Word of caution for anyone passing Go slices to a function which will sort them. Doing so as is will modify the original slice. If you were to write this, for example:

package main

import (
	"fmt"
	"sort"
)

func printSorted(ys []int) {
	sort.Slice(ys, func(i, j int) bool { return ys[i] < ys[j] })
	fmt.Println(ys)
}

func main() {
	xs := []int{3, 1, 2}
	printSorted(xs)
	fmt.Println(xs)
}

You will find, when you run it, that both xs and ys will be sorted:

[1,2,3]
[1,2,3]

If this is not desired, the remedy would be make a copy of the slice prior to sorting it:

func printSorted(ys []int) {
	ysDup := make([]int, len(ys))
	copy(ysDup, ys)
	sort.Slice(ysDup, func(i, j int) bool { return ys[i] < ys[j] })
	fmt.Println(ysDup)
}

This make sense when you consider that the elements of a slice are more or less stored in a normal array.

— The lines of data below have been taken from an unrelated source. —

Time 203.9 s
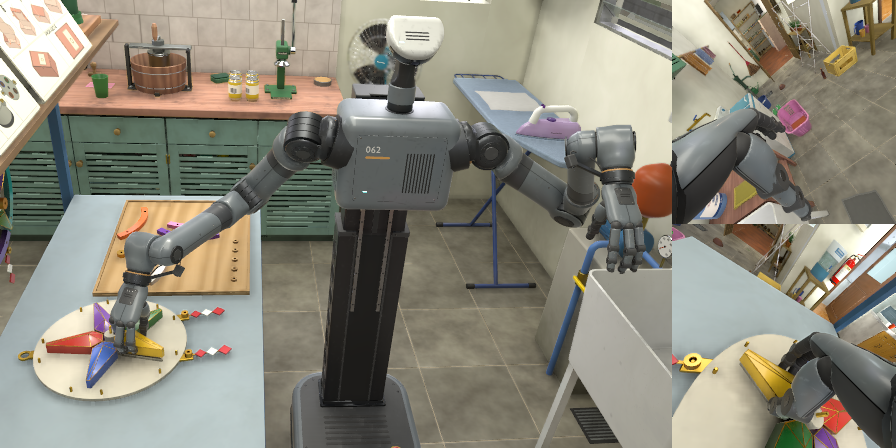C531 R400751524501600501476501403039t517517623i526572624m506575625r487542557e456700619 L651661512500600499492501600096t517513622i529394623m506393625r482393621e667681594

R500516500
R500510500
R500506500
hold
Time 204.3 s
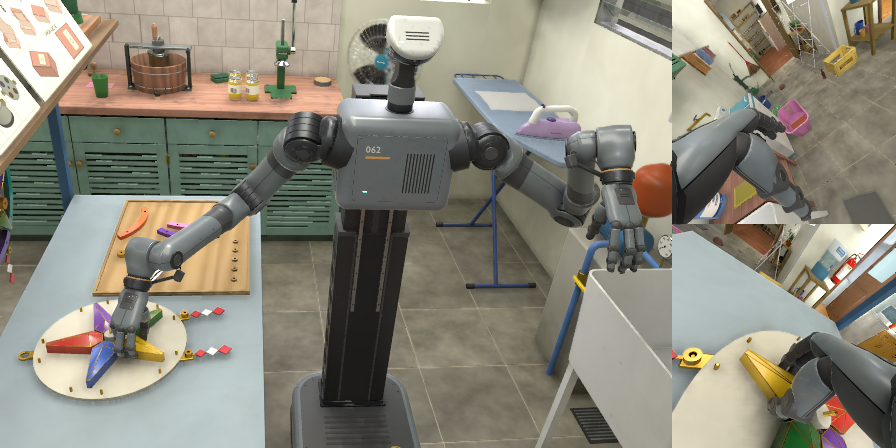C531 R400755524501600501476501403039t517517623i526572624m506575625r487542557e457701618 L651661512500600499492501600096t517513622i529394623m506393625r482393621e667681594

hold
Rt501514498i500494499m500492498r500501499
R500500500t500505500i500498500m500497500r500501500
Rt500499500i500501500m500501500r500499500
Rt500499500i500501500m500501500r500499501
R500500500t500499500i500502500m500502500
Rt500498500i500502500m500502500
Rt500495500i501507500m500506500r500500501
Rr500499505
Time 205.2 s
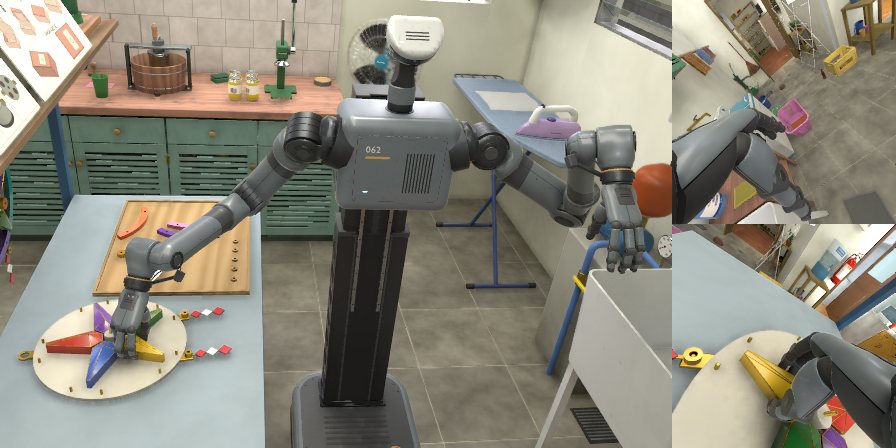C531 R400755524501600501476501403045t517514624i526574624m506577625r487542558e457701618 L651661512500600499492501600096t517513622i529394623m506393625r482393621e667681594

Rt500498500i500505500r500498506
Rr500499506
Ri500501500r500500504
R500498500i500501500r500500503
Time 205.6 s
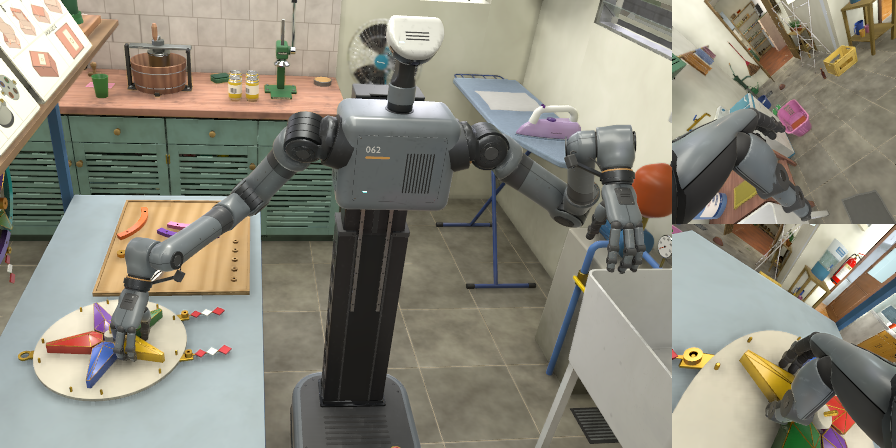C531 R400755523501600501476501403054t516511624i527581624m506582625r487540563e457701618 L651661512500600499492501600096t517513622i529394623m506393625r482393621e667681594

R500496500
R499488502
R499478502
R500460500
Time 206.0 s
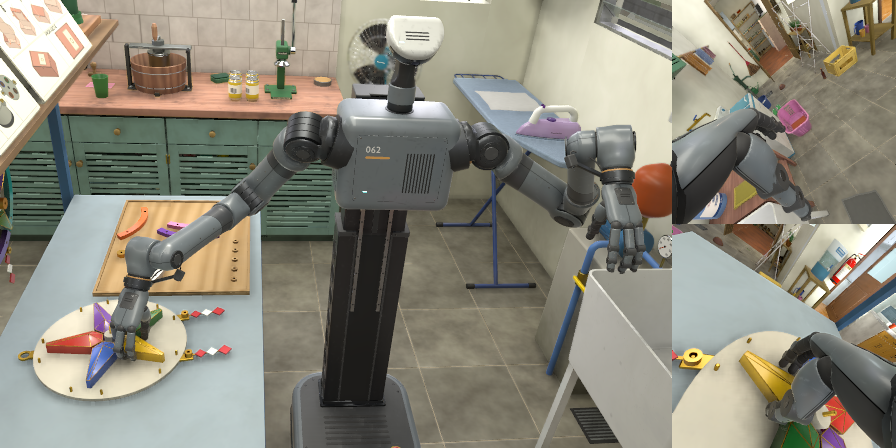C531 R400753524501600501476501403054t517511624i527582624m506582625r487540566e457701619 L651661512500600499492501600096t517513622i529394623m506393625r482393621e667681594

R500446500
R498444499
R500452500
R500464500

Slices add things like start and end items, which are stored as values within the slice struct, but the array itself is just a normal reference and it is this that sort.Slice will modify.

On the face of it, this is a pretty trivial thing to find out. But it’s worth noting here just so that I don’t have to remember it again.